Por Fernando Valladares* y Mar Gulis (CSIC)

“Verdes montañas” o “campos de cultivo” son expresiones con las que a menudo describimos el paisaje que configura el «campo», un campo que visitamos en nuestros recorridos cotidianos o viajes vacacionales. Apreciamos bosques y plantaciones, pero ¿podemos leer algo más sobre lo que estamos viendo? ¿Qué árboles pueblan esos bosques? ¿Son bosques complejos autóctonos o plantaciones productivas de un solo tipo de árbol? ¿Cuánto tiempo llevan ahí? ¿Qué había antes de las amplias extensiones de regadío? ¿Afectan las redes de autopistas y carreteras a la flora y fauna? Veamos algunos apuntes para entender el paisaje a través de los ojos de la ecología.
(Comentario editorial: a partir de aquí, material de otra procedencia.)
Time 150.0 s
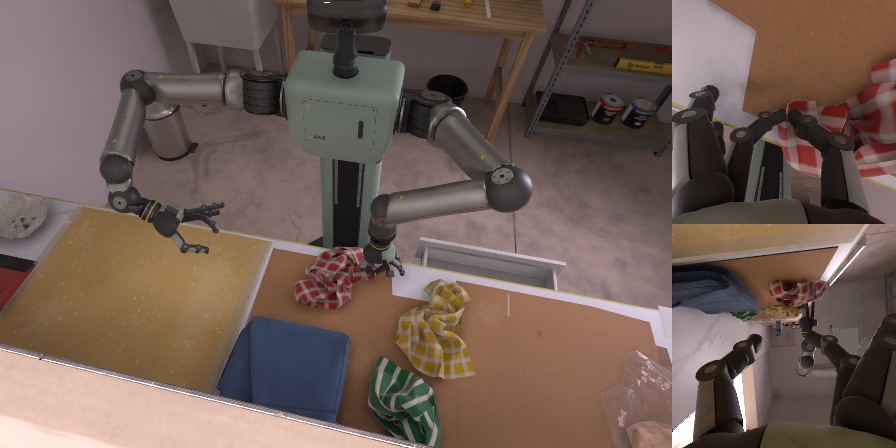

Paisaje en Alcubilla de las Peñas, Soria, España (2015). / Diego Delso

El paisaje, como la vida, no es estático: ha ido cambiando a medida que se han modificado la demografía, los hábitos y nuestra interacción con el medio. Claro, que no todas las civilizaciones se han relacionado de la misma manera con su entorno. Algunas culturas en diferentes regiones del globo aún conviven de manera más o menos sostenible con sus territorios. A pesar de ello, se puede decir que, a día de hoy, existen muy pocos ecosistemas sobre la superficie terrestre que no hayan sido modificados. La extensión de un modelo social y económico basado en la extracción desmedida y concentrada de recursos naturales, sumada al alto crecimiento de la población humana, han hecho que hoy podamos afirmar que más del 45% de la superficie terrestre ya está profundamente alterada por el ser humano.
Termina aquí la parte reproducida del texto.